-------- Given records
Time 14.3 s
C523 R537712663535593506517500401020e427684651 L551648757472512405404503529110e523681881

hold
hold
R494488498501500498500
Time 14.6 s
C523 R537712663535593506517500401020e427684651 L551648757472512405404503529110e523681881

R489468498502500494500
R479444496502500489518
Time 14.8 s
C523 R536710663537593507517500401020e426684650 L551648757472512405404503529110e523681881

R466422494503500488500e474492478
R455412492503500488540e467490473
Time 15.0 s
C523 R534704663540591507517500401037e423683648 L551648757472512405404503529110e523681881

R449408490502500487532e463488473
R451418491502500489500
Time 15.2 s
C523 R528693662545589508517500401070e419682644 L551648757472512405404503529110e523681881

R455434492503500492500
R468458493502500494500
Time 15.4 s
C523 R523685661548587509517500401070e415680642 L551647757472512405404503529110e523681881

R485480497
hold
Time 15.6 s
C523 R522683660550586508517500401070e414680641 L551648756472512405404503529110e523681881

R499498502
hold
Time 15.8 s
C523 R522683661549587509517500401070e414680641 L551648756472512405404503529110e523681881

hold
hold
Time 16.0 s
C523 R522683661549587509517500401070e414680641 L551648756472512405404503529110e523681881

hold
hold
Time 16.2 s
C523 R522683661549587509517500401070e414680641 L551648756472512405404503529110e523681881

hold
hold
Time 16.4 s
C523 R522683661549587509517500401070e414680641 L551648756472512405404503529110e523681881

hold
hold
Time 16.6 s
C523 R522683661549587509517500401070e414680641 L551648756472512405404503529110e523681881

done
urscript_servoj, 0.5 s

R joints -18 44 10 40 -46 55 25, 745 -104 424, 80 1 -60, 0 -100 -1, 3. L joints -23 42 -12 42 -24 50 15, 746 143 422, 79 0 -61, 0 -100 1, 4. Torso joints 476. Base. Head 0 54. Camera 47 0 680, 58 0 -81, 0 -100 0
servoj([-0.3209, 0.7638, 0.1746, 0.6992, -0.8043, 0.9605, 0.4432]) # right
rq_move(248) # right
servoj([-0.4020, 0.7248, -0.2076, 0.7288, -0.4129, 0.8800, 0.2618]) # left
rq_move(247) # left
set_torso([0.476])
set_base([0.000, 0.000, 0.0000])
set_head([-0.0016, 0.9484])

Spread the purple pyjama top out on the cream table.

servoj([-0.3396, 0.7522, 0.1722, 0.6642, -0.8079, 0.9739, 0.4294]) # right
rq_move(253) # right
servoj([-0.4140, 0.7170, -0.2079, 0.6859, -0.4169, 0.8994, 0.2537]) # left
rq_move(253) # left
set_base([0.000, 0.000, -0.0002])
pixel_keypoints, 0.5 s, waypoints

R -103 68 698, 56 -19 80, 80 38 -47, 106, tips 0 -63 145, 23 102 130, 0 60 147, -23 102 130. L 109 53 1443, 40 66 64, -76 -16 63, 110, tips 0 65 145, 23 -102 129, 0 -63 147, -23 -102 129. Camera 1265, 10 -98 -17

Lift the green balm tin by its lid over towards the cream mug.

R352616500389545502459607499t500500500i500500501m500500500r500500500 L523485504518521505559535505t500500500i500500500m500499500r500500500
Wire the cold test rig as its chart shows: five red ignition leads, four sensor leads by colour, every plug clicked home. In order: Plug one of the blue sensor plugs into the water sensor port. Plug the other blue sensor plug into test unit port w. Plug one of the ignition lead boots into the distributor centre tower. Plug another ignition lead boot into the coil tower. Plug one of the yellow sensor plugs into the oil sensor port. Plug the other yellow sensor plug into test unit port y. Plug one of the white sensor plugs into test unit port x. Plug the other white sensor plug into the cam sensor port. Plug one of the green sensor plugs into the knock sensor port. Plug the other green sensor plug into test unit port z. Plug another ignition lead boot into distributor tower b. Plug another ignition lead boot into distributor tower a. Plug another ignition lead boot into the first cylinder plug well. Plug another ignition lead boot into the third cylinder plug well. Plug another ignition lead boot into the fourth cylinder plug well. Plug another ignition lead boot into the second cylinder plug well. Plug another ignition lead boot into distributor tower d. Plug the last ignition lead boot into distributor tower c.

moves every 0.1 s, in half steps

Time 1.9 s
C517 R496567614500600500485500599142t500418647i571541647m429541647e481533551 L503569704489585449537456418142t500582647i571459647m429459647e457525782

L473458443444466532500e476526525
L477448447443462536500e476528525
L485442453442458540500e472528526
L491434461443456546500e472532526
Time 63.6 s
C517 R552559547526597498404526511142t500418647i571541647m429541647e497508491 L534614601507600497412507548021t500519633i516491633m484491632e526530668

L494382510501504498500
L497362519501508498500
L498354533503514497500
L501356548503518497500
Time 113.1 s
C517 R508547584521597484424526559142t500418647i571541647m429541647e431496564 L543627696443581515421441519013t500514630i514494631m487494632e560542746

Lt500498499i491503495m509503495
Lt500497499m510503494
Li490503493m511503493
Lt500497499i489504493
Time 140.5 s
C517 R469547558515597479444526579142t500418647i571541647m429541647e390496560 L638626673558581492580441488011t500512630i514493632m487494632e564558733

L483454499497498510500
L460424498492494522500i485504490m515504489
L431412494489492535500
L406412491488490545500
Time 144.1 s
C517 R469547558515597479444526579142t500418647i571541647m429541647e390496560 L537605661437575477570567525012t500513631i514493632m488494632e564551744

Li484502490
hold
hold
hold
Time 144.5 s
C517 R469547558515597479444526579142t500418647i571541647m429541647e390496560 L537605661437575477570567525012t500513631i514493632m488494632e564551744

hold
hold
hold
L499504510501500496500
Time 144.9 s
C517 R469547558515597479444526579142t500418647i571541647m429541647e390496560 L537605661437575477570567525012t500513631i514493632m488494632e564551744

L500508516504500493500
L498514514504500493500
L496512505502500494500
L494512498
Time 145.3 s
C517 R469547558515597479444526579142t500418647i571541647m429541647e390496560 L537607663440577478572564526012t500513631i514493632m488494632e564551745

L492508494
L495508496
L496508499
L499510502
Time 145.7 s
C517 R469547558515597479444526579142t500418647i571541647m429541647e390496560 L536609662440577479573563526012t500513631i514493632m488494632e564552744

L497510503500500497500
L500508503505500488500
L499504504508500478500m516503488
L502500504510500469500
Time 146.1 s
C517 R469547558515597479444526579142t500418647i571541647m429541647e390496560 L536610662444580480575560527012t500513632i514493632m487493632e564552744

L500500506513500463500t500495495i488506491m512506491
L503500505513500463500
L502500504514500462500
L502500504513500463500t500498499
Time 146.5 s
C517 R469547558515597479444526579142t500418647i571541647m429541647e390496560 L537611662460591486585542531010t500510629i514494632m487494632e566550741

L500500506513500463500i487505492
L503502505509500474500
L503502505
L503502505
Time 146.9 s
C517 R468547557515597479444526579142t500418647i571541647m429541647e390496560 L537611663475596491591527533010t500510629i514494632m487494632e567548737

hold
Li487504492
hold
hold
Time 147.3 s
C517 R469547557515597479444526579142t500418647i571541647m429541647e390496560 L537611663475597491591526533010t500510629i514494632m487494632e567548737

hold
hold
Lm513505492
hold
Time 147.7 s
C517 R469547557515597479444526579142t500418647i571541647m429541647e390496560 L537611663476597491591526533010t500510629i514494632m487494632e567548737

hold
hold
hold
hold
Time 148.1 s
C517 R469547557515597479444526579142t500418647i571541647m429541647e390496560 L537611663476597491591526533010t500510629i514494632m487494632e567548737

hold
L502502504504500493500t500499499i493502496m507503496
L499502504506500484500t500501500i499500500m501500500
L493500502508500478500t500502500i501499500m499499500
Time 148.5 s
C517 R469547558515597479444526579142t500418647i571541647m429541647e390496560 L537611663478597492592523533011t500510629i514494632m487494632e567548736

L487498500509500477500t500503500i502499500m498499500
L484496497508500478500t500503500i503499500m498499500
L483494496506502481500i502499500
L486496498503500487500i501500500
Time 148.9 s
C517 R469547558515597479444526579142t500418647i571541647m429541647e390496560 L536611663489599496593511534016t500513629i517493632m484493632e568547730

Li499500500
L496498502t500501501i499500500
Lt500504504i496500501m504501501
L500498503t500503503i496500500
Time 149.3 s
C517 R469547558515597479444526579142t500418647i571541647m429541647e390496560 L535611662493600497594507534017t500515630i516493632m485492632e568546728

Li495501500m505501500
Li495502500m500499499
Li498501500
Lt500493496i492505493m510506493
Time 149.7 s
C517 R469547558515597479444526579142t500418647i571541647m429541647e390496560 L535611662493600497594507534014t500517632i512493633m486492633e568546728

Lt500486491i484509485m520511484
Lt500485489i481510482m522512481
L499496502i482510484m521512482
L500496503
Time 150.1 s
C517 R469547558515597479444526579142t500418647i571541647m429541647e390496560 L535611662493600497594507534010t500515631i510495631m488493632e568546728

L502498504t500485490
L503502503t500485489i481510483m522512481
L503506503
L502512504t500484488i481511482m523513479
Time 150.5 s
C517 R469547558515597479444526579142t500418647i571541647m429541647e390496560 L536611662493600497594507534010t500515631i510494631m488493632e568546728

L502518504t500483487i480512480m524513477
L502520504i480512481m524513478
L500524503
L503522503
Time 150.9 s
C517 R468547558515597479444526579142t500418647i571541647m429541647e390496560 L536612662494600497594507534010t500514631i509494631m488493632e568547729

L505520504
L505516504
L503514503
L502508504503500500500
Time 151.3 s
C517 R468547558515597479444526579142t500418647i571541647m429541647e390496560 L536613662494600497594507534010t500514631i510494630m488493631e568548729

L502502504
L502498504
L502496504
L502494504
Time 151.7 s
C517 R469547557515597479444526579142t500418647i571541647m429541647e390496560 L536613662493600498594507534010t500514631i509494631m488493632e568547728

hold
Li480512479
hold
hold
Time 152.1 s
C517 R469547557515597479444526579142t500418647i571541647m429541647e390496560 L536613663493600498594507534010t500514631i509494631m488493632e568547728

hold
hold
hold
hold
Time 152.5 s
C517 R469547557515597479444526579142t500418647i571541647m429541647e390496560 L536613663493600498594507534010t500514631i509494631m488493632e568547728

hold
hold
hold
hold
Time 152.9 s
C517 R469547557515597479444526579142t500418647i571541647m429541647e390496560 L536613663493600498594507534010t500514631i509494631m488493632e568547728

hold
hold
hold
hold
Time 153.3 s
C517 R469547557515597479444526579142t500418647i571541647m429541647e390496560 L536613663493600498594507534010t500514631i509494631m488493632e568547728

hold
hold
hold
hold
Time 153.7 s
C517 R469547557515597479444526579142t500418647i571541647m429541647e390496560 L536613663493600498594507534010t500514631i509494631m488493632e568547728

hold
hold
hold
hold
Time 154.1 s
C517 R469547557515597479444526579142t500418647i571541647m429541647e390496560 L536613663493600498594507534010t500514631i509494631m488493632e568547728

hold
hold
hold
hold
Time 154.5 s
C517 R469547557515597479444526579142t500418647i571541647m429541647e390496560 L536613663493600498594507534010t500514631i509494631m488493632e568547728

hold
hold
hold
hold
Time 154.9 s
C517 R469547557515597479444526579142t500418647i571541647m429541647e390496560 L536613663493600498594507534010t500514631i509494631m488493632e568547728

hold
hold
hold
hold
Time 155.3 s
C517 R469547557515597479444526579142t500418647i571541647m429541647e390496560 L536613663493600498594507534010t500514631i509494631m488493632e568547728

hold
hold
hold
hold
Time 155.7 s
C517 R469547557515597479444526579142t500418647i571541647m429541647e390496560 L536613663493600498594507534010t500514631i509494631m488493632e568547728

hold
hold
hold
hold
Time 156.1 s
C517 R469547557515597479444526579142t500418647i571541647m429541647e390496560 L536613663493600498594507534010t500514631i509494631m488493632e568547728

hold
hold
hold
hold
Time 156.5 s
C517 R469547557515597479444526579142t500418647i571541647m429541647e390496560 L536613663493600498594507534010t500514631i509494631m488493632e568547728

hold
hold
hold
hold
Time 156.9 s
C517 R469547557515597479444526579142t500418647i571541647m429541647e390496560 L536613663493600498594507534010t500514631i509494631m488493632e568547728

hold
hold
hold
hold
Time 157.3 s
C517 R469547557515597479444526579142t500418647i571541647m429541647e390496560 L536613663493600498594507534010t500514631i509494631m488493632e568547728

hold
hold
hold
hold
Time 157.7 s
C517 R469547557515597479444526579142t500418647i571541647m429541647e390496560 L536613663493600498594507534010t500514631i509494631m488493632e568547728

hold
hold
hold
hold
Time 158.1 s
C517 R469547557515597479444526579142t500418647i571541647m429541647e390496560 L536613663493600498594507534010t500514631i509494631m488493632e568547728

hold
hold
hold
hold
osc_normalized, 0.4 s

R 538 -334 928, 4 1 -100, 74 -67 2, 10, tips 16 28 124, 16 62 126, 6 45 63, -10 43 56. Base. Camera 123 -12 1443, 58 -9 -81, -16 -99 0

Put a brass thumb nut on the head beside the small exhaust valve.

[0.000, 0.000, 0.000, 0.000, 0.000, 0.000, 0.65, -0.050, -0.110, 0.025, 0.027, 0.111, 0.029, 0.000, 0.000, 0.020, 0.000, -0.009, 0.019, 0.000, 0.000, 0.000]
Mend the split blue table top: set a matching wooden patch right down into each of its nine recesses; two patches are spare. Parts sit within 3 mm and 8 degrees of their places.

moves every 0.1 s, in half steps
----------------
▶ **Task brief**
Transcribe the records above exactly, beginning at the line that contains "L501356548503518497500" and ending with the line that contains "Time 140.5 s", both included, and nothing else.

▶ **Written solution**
L501356548503518497500
Time 113.1 s
C517 R508547584521597484424526559142t500418647i571541647m429541647e431496564 L543627696443581515421441519013t500514630i514494631m487494632e560542746

Lt500498499i491503495m509503495
Lt500497499m510503494
Li490503493m511503493
Lt500497499i489504493
Time 140.5 s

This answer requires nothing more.